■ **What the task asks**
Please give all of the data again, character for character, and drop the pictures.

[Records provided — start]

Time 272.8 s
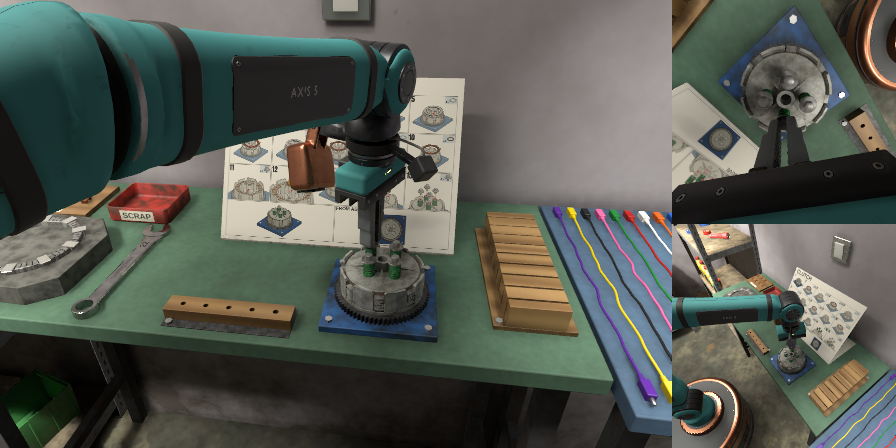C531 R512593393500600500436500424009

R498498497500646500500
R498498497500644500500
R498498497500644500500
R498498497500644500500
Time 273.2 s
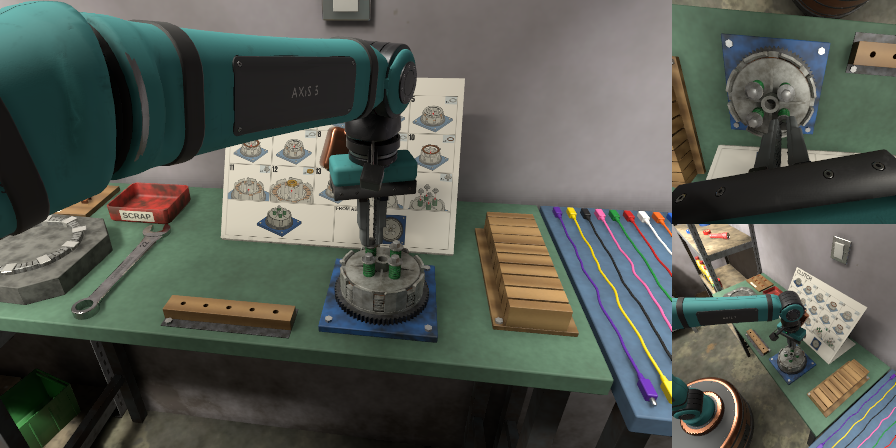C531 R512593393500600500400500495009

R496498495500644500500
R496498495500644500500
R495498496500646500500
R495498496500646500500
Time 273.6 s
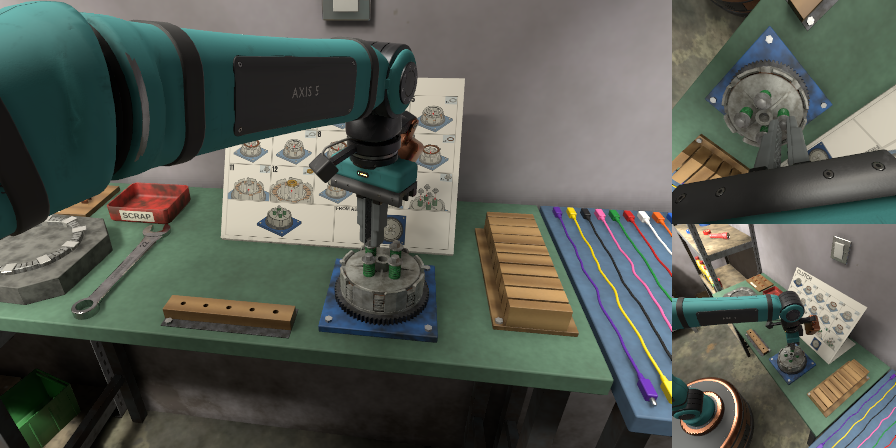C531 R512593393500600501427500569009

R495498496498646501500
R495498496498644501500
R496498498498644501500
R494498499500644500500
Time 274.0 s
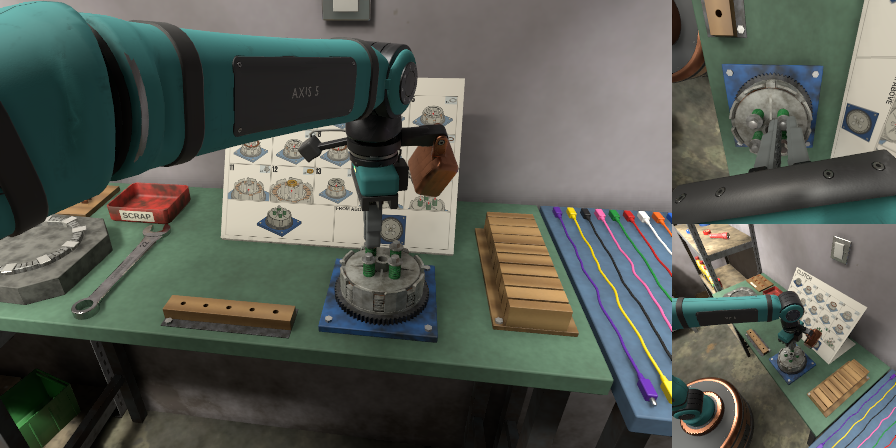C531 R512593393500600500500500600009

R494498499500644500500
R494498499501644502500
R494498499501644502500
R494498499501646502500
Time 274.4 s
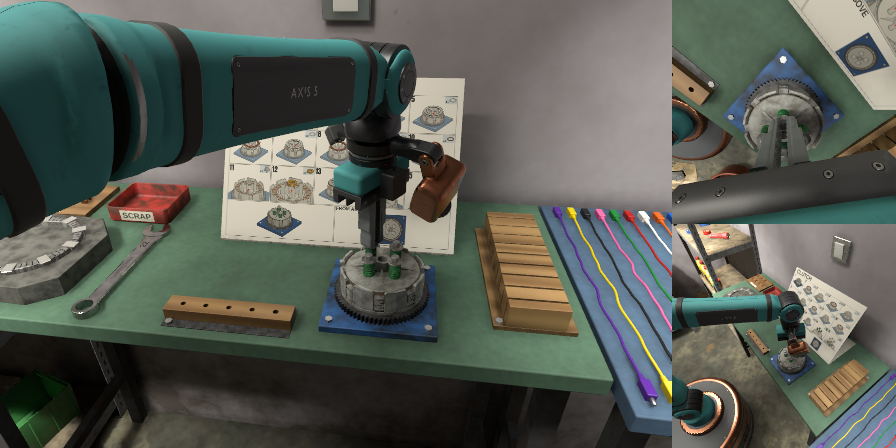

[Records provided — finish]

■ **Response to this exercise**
Time 272.8 s
C531 R512593393500600500436500424009

R498498497500646500500
R498498497500644500500
R498498497500644500500
R498498497500644500500
Time 273.2 s
C531 R512593393500600500400500495009

R496498495500644500500
R496498495500644500500
R495498496500646500500
R495498496500646500500
Time 273.6 s
C531 R512593393500600501427500569009

R495498496498646501500
R495498496498644501500
R496498498498644501500
R494498499500644500500
Time 274.0 s
C531 R512593393500600500500500600009

R494498499500644500500
R494498499501644502500
R494498499501644502500
R494498499501646502500
Time 274.4 s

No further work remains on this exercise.